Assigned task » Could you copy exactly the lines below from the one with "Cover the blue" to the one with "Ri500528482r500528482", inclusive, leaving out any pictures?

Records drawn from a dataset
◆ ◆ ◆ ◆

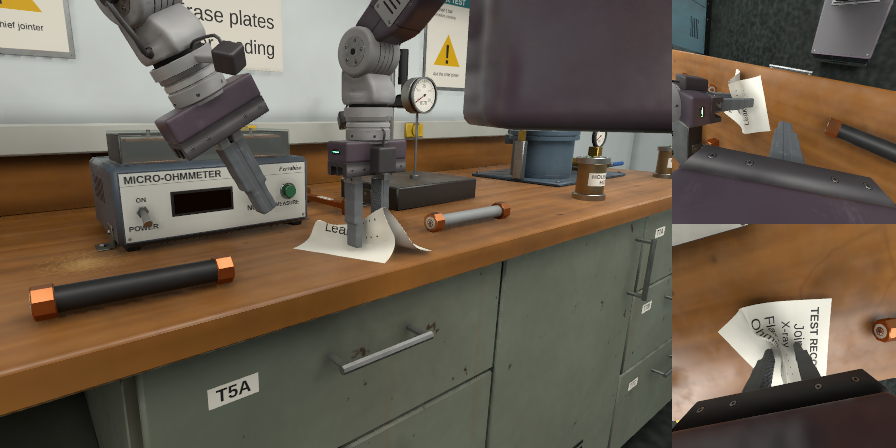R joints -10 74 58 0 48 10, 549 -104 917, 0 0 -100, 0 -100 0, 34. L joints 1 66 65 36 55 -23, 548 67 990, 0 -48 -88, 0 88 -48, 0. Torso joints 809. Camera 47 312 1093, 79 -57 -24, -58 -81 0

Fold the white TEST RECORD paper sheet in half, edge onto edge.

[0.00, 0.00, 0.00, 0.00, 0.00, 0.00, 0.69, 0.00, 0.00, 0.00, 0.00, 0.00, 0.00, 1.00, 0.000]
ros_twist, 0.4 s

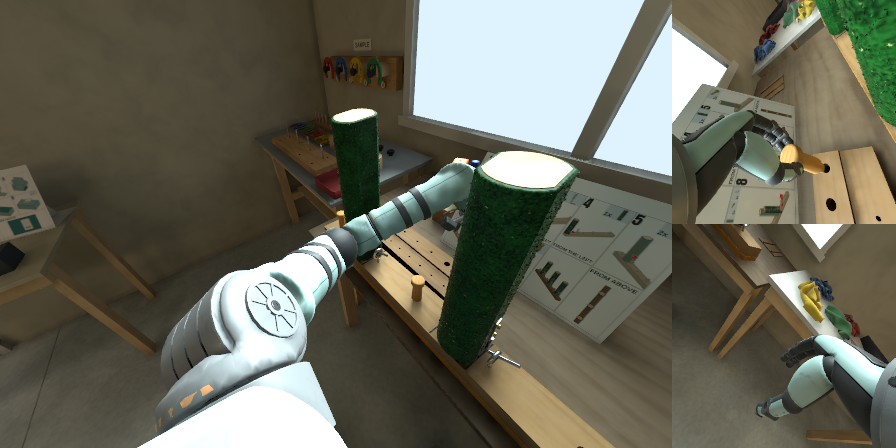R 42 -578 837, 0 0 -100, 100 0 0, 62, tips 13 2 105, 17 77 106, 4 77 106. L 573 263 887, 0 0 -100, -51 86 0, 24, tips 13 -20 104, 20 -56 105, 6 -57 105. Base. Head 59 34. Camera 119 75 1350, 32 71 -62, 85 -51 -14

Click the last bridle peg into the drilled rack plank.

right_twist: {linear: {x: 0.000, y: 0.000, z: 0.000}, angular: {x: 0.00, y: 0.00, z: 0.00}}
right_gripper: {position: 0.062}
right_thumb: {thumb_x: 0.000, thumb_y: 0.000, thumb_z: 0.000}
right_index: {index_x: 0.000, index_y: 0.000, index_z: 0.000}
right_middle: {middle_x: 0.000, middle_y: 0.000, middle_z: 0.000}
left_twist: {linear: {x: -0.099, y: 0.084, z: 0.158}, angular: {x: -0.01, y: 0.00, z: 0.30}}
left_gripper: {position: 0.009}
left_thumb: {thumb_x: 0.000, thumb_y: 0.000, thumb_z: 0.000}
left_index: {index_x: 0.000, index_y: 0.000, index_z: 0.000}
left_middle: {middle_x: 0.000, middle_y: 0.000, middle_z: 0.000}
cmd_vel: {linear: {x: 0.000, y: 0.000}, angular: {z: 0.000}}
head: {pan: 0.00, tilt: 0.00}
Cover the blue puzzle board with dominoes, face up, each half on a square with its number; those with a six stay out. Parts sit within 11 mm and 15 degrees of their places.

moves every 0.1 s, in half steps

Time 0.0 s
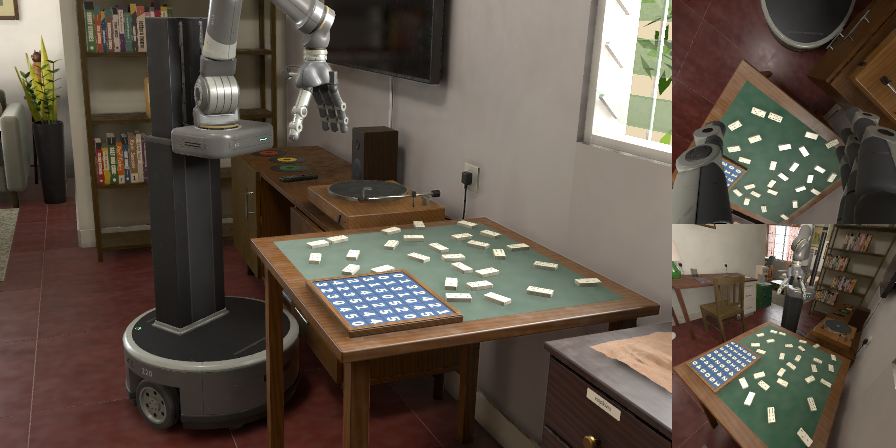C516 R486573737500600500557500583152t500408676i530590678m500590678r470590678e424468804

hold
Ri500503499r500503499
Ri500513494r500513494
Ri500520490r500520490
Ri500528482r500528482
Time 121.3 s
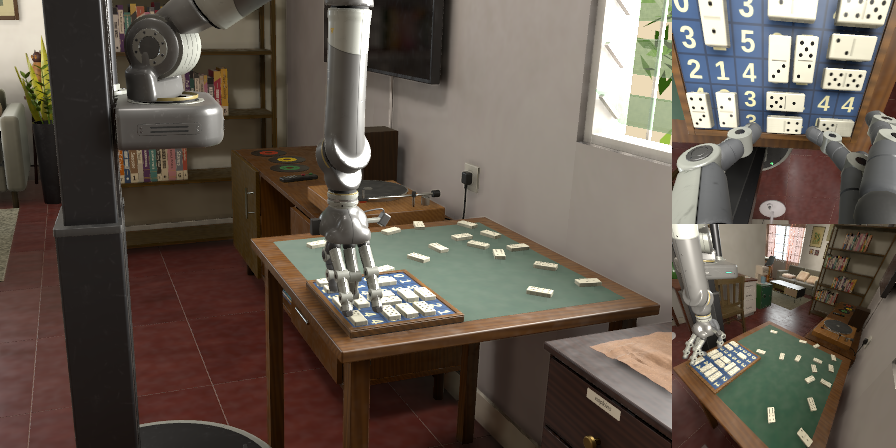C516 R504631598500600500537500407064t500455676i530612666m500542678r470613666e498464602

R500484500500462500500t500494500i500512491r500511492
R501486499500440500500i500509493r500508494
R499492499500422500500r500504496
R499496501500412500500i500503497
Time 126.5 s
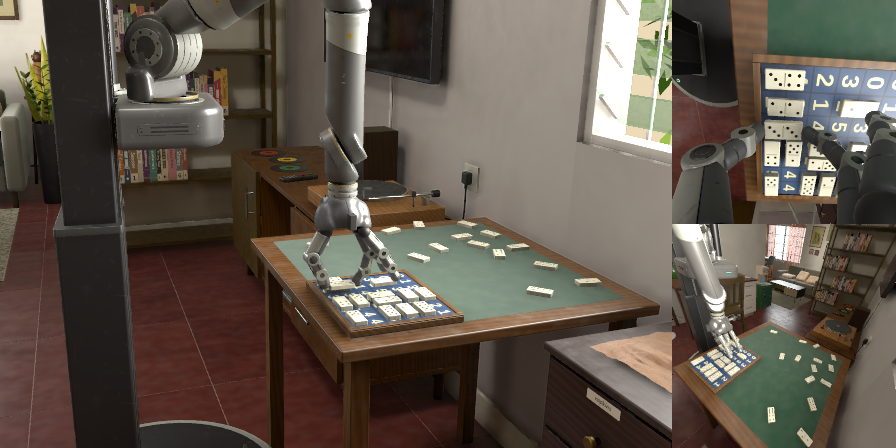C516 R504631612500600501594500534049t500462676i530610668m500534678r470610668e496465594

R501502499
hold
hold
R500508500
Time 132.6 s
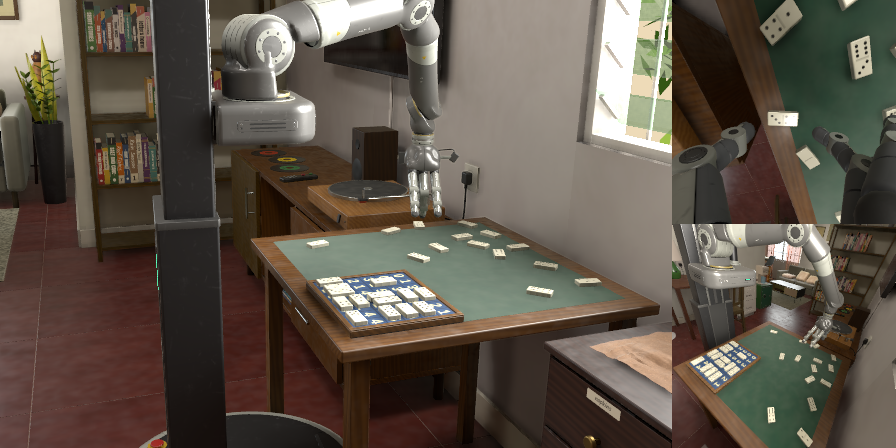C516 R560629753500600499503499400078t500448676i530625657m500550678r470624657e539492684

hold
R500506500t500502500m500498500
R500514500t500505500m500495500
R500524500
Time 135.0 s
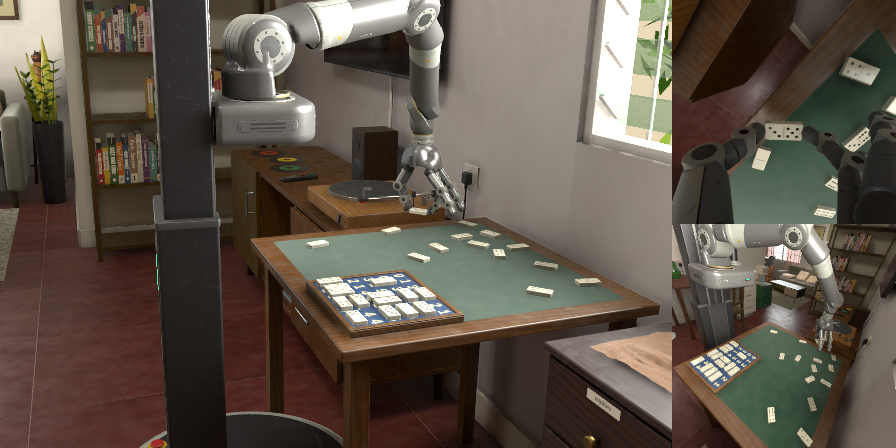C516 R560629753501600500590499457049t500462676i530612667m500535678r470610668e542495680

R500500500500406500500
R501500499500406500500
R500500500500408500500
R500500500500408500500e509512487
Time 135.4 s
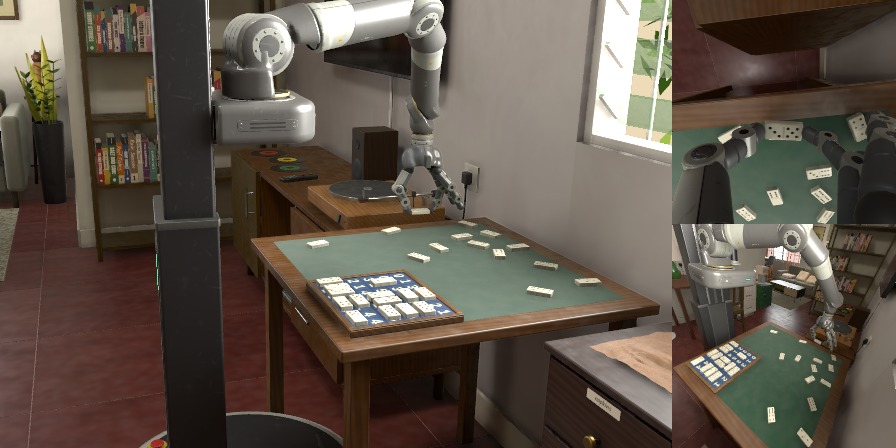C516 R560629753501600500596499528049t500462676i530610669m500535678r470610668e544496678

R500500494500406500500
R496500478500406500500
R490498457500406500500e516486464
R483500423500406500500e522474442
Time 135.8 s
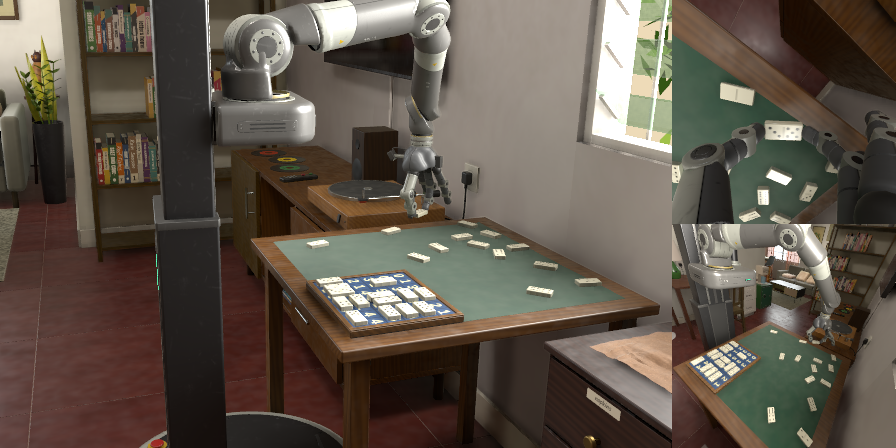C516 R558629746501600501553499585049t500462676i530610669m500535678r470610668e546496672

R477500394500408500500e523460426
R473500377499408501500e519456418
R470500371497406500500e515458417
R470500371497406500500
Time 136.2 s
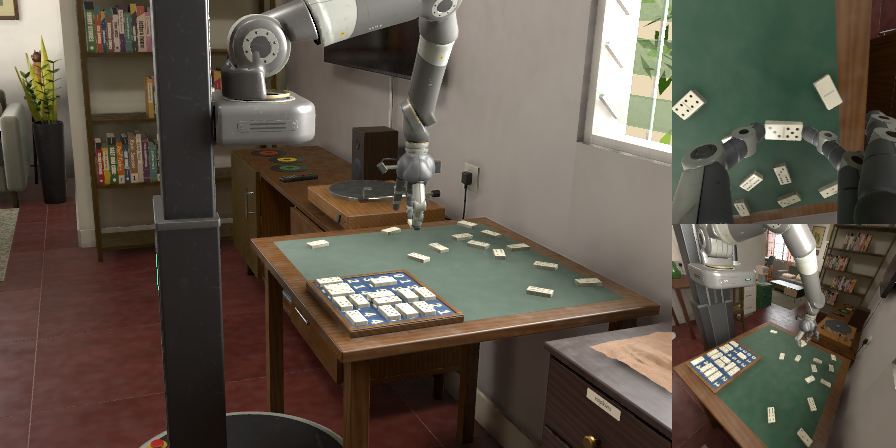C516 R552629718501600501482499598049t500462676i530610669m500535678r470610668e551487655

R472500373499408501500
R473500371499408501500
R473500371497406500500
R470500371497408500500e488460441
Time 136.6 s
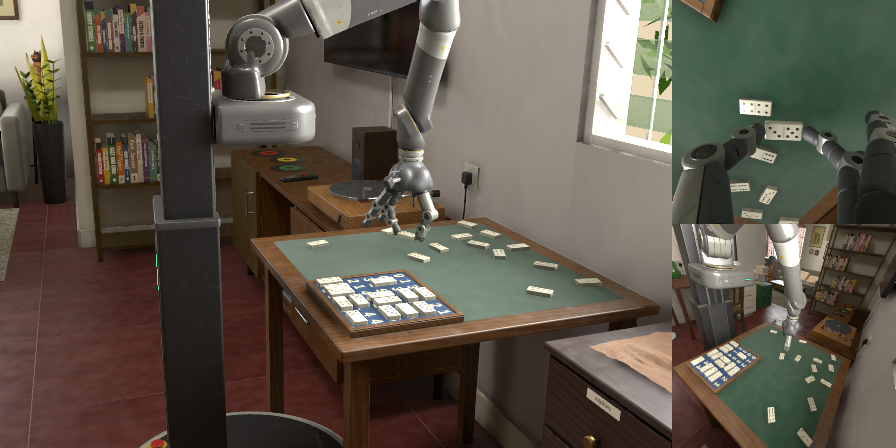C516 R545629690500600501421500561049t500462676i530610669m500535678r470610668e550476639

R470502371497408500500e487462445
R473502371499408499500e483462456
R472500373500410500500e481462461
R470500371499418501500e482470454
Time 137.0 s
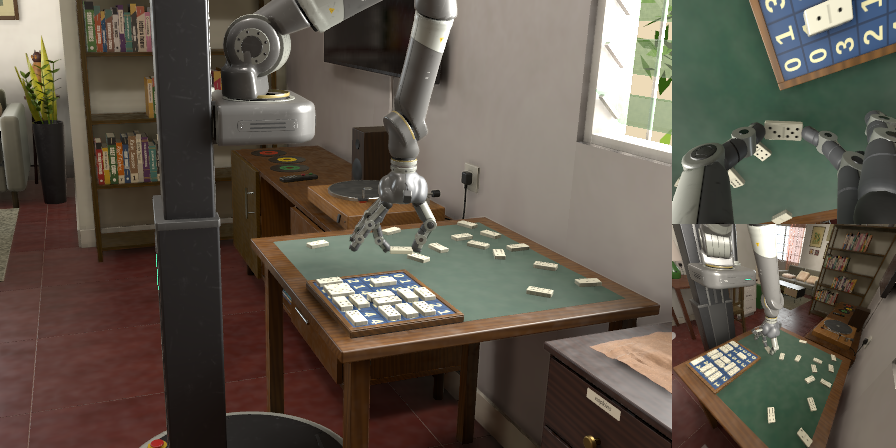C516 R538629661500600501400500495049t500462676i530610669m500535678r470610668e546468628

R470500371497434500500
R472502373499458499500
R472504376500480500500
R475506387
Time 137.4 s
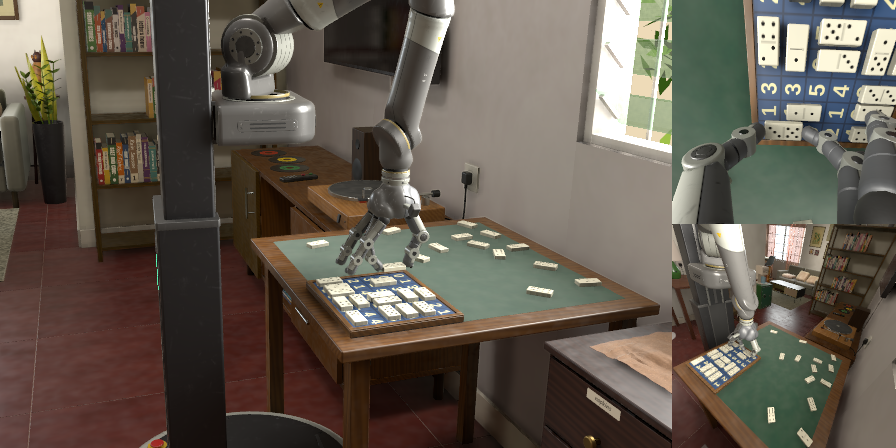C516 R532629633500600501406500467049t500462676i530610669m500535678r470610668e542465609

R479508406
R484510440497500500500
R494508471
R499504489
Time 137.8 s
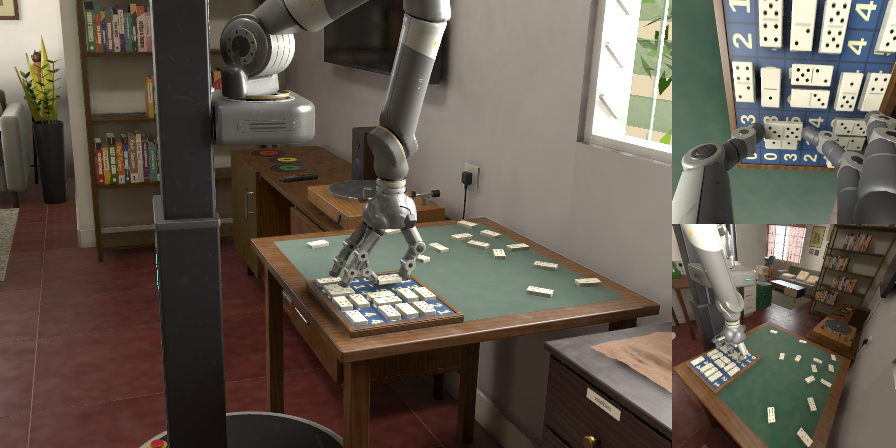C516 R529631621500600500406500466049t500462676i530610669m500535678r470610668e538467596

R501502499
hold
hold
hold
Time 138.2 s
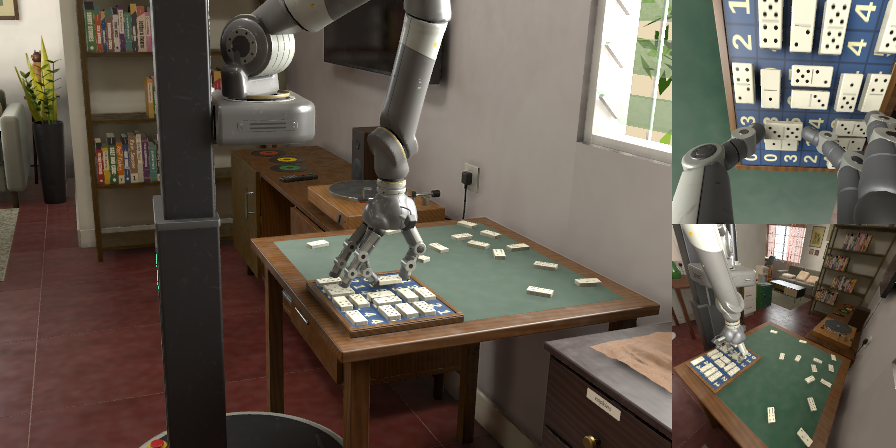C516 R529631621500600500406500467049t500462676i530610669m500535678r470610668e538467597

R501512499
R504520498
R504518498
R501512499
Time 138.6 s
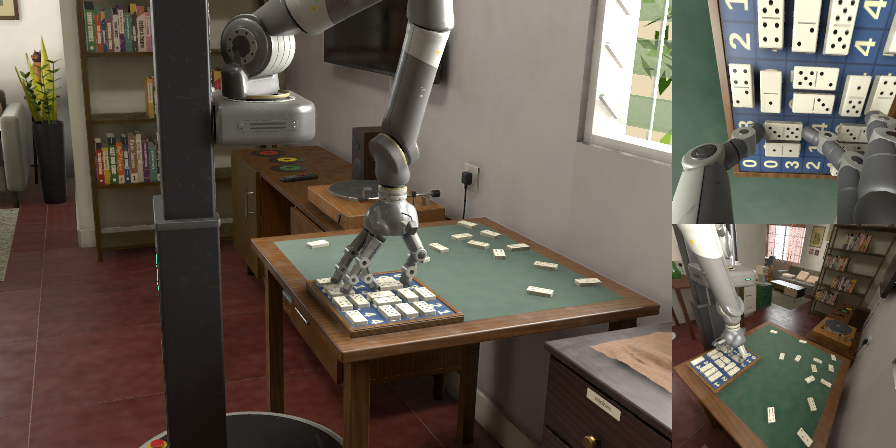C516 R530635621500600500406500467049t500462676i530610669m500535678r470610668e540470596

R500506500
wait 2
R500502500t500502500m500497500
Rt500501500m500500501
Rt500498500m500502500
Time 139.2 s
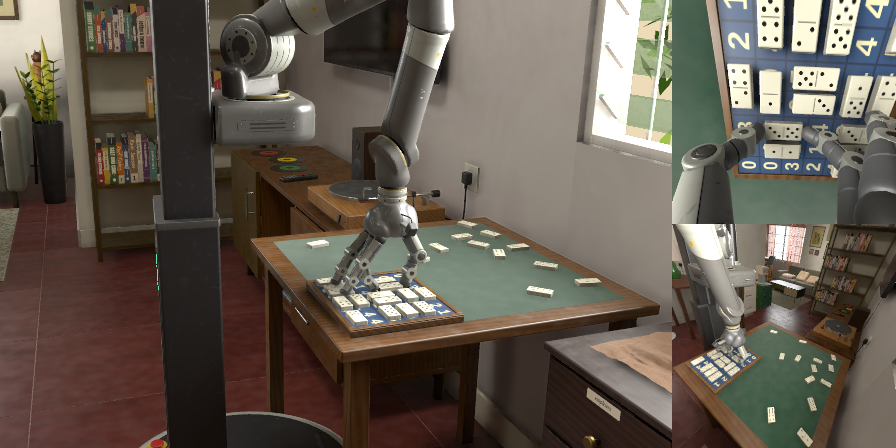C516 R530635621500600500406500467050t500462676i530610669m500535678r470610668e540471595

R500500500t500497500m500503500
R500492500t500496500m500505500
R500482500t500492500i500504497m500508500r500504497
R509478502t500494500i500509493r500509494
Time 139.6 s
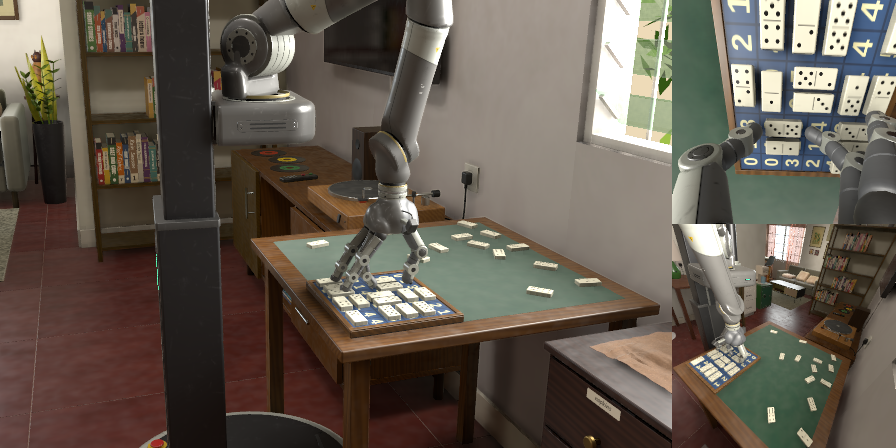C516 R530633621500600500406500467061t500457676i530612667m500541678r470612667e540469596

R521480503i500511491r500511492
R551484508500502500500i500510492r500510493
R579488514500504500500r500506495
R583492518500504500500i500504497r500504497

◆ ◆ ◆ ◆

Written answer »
Cover the blue puzzle board with dominoes, face up, each half on a square with its number; those with a six stay out. Parts sit within 11 mm and 15 degrees of their places.

moves every 0.1 s, in half steps

Time 0.0 s
C516 R486573737500600500557500583152t500408676i530590678m500590678r470590678e424468804

hold
Ri500503499r500503499
Ri500513494r500513494
Ri500520490r500520490
Ri500528482r500528482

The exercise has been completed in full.